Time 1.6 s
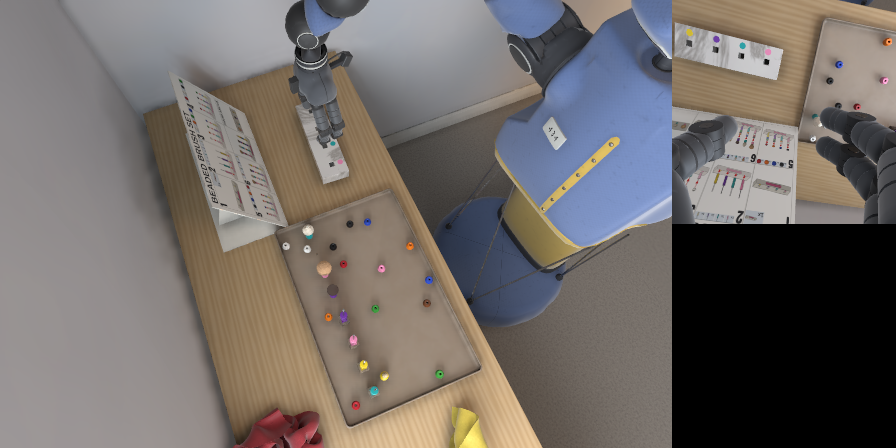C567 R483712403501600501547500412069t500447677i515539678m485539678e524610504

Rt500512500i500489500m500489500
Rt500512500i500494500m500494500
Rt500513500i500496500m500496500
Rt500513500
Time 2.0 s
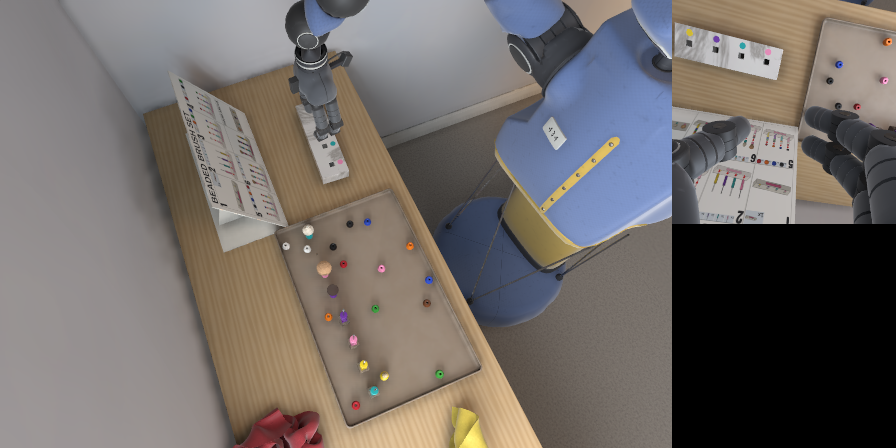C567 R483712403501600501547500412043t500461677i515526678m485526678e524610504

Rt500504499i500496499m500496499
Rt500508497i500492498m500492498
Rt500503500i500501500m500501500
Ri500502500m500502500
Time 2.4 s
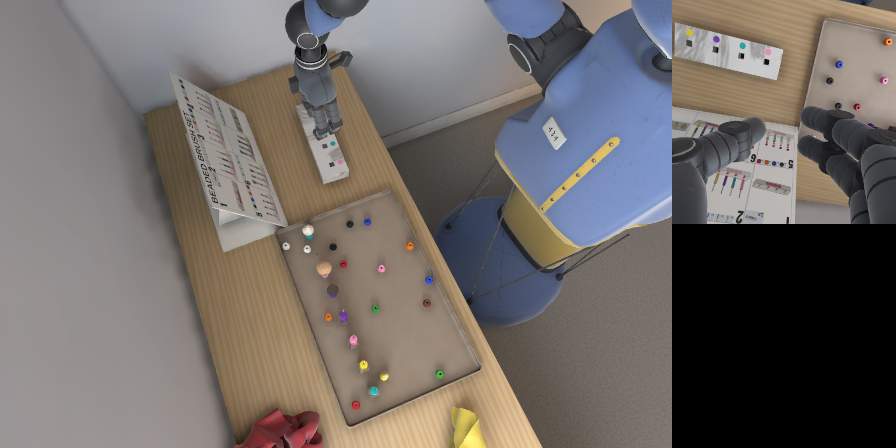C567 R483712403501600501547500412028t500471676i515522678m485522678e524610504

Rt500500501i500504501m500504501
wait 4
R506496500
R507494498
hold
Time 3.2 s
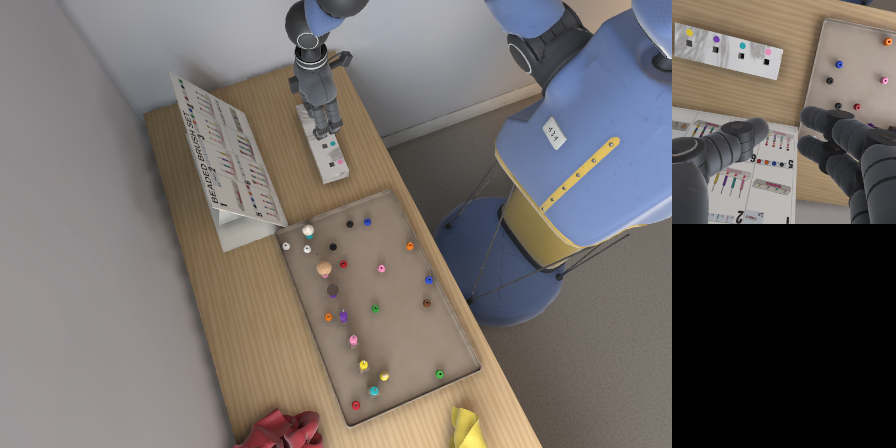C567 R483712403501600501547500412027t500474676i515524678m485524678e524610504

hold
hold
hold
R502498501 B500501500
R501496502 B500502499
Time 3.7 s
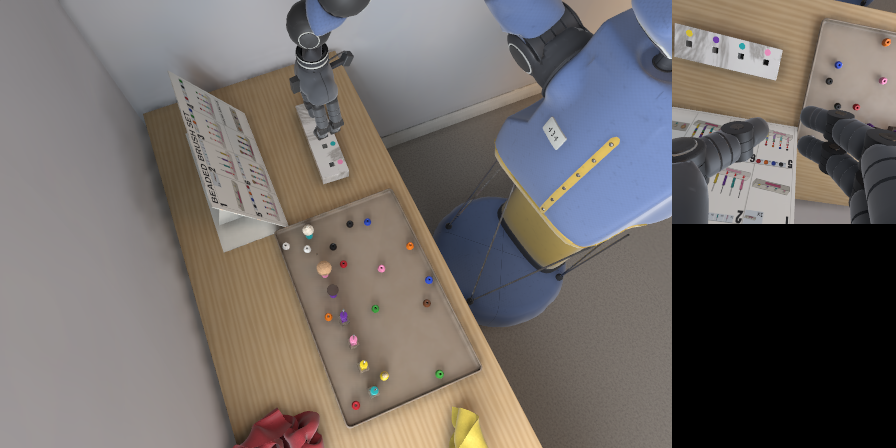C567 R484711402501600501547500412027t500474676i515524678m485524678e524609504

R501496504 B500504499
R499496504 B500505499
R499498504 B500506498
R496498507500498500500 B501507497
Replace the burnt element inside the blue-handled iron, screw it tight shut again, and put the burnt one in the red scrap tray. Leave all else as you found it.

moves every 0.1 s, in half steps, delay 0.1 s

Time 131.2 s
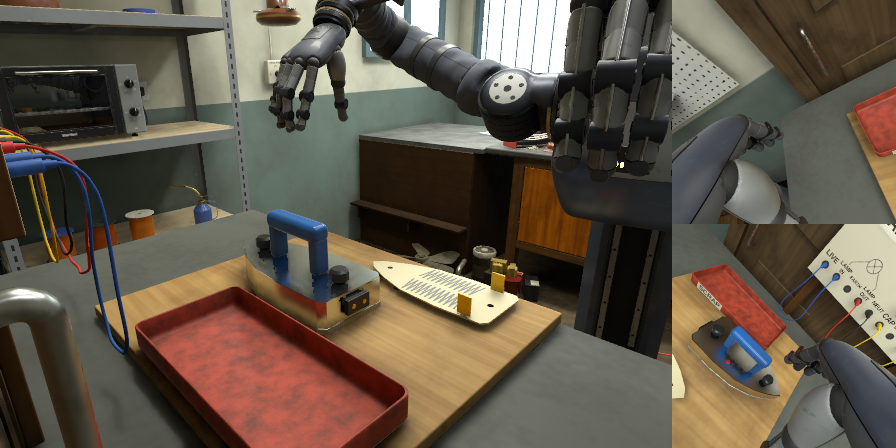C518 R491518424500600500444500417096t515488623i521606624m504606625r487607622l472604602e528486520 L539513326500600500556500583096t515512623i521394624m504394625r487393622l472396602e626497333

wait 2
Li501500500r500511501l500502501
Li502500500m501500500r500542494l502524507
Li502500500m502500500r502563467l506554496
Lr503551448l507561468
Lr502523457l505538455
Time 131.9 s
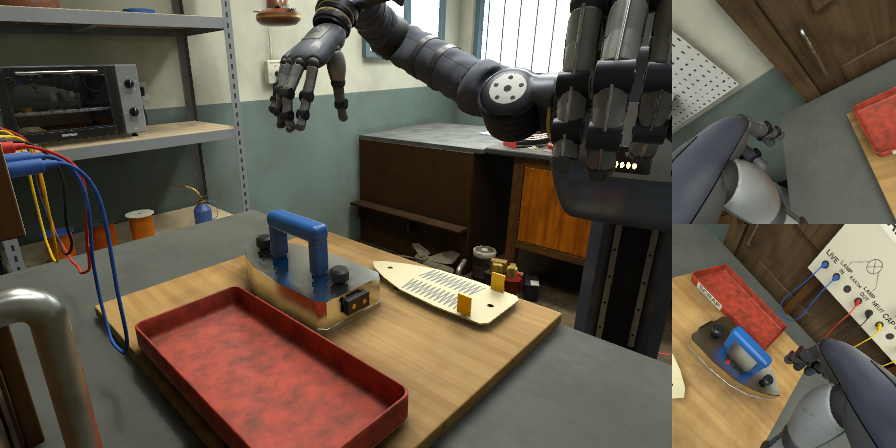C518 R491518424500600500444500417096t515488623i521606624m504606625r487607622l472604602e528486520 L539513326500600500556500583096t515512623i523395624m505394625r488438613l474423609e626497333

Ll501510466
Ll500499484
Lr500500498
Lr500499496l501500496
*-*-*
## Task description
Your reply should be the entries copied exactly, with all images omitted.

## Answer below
Time 1.6 s
C567 R483712403501600501547500412069t500447677i515539678m485539678e524610504

Rt500512500i500489500m500489500
Rt500512500i500494500m500494500
Rt500513500i500496500m500496500
Rt500513500
Time 2.0 s
C567 R483712403501600501547500412043t500461677i515526678m485526678e524610504

Rt500504499i500496499m500496499
Rt500508497i500492498m500492498
Rt500503500i500501500m500501500
Ri500502500m500502500
Time 2.4 s
C567 R483712403501600501547500412028t500471676i515522678m485522678e524610504

Rt500500501i500504501m500504501
wait 4
R506496500
R507494498
hold
Time 3.2 s
C567 R483712403501600501547500412027t500474676i515524678m485524678e524610504

hold
hold
hold
R502498501 B500501500
R501496502 B500502499
Time 3.7 s
C567 R484711402501600501547500412027t500474676i515524678m485524678e524609504

R501496504 B500504499
R499496504 B500505499
R499498504 B500506498
R496498507500498500500 B501507497
Replace the burnt element inside the blue-handled iron, screw it tight shut again, and put the burnt one in the red scrap tray. Leave all else as you found it.

moves every 0.1 s, in half steps, delay 0.1 s

Time 131.2 s
C518 R491518424500600500444500417096t515488623i521606624m504606625r487607622l472604602e528486520 L539513326500600500556500583096t515512623i521394624m504394625r487393622l472396602e626497333

wait 2
Li501500500r500511501l500502501
Li502500500m501500500r500542494l502524507
Li502500500m502500500r502563467l506554496
Lr503551448l507561468
Lr502523457l505538455
Time 131.9 s
C518 R491518424500600500444500417096t515488623i521606624m504606625r487607622l472604602e528486520 L539513326500600500556500583096t515512623i523395624m505394625r488438613l474423609e626497333

Ll501510466
Ll500499484
Lr500500498
Lr500499496l501500496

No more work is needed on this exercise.